The p-value tells us the probability to observe an association
between the independent and the dependent variable as large or larger than our
estimate suggests, if the true association would actually be \(0\). If the p-value
is small enough, we can reject \(H_0\) and conclude that we observed an actual
effect. There are certain agreed upon cutoffs in statistics, while values that
meet this cutoffs are considered statistically significant. The most common
cutoff in social sciences is \(0.05\) indicated by one *
in the output.
Other common cutoffs are indicated by more asterisks. It is important to note,
that we can not say that more *
behind an effect mean that this effect has a
higher statistical significance. We have to decide on a level of statistical
significance that we want to test for before we see the results. If we decide on
testing for a significance level of \(5\%\), seeing more than one star then only
means that the effect is also statistically significant at the \(5\%\) level.
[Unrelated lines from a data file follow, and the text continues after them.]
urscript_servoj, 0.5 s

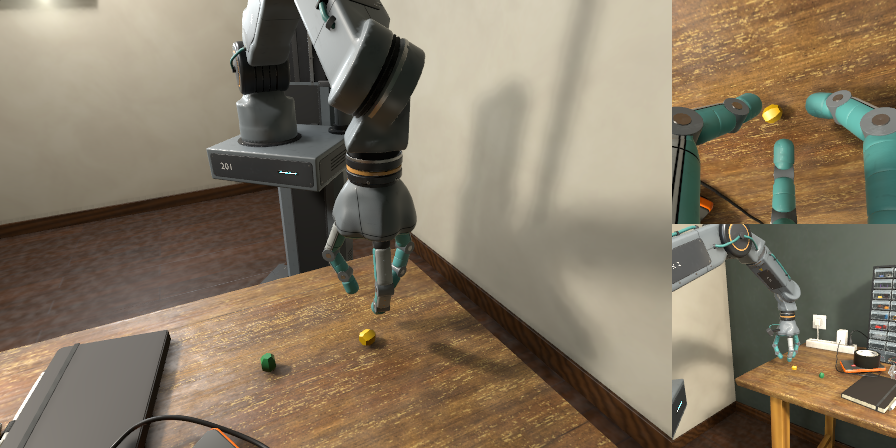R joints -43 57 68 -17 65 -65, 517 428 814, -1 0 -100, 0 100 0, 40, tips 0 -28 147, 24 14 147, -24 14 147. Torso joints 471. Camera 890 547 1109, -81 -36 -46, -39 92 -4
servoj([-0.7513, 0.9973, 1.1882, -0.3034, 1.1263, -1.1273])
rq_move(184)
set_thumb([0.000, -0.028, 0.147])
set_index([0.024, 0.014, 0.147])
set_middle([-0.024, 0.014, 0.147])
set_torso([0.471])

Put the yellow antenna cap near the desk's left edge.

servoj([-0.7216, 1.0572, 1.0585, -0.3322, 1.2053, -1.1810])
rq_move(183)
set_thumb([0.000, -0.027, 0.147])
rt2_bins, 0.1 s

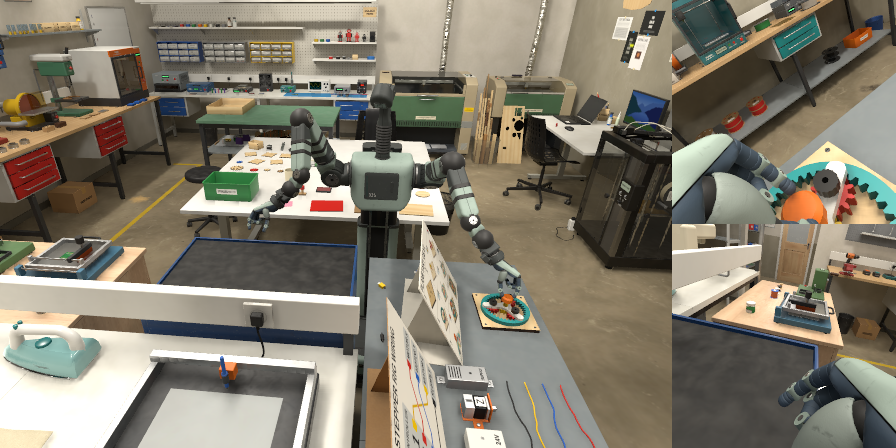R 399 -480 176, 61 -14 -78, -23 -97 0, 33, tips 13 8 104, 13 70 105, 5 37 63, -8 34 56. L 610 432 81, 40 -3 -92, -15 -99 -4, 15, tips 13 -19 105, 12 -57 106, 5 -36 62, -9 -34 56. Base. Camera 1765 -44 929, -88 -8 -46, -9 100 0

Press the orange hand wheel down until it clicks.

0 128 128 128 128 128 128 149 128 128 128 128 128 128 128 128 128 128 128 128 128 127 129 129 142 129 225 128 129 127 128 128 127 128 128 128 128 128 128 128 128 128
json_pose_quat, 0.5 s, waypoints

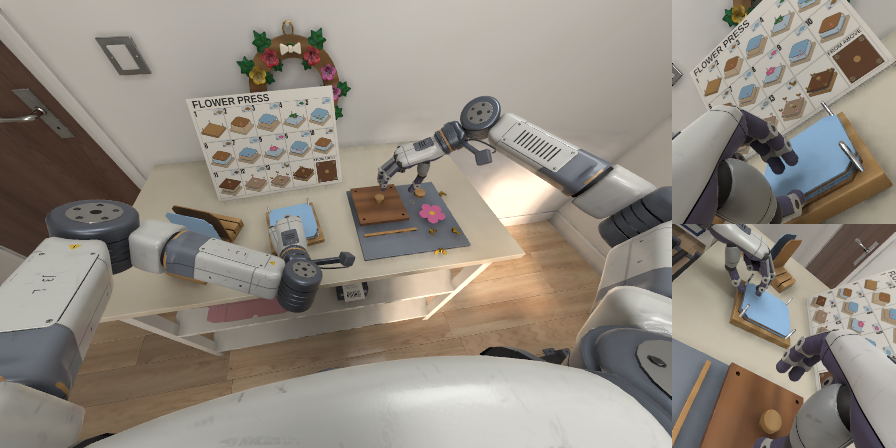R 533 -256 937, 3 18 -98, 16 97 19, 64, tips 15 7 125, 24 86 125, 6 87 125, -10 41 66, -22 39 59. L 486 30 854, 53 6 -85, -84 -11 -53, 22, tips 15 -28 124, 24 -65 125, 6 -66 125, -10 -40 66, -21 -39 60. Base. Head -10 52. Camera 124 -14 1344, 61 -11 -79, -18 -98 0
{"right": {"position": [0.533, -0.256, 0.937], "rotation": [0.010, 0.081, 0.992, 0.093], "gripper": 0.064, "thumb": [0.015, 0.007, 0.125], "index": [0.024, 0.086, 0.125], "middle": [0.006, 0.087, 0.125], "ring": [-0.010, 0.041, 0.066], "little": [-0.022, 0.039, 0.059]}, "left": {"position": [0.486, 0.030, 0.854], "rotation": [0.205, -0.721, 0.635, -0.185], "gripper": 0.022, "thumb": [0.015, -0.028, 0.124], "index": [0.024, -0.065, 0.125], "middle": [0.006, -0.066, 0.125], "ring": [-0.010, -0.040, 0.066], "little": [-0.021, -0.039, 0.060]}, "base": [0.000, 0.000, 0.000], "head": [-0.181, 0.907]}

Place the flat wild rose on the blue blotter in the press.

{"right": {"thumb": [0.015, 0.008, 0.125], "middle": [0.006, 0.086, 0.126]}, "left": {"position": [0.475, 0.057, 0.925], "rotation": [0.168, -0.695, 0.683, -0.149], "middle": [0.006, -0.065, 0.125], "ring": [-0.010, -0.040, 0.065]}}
Interpreting p-values correctly and not falling into the common pitfalls like the one mentioned above is a topic on its own. We do not have the time to dive into this here, so for now we can agree that p-values below \(0.05\) indicate that we can reject \(H_0\) and thus conclude that we have actually observed an effect. Still, our interpretation of regression results should not focus solely on p-values or lead us to disregard any effects that did not meet the cutoff. For example, we can have very small p-values for effects that are so small that they are substantially irrelevant. One way to address this is to inspect the actual magnitudes of the effects. On the other hand, we can have p-values larger than \(0.05\) for effects that are still relevant. Maybe the problem is not that there is no effect but that we were not able to measure the variable in question precisely enough or that we just did not have enough observations. We can not go any deeper than this here, but we should remember that the practice of declaring every effect with stars a win, or even with more stars a bigger win, and disregarding everything without them may still be common but is not the way to go forward.
In our model, we can see that the effect of interest is statistically
significant. We can thus conclude, that we have observed an actual effect
from hours
on grade
. Our estimate is large enough and our standard error
small enough to reach this conclusion.
6.5 Moving on
We have attained an estimate for our effect of interest which supports our hypotheses that investing more hours into writing a paper leads to better grades. So can we wrap a bow on the question and move on to finally figuring out what is going on in our NBA data? Almost, but not yet. We still do not know, if our model actually works as intended. Linear regression, as well as every other modelling technique, has some underlying statistical assumptions that we have to meet for the model to accurately estimate an effect. In the next session we will get to know these assumptions and how we can test for them.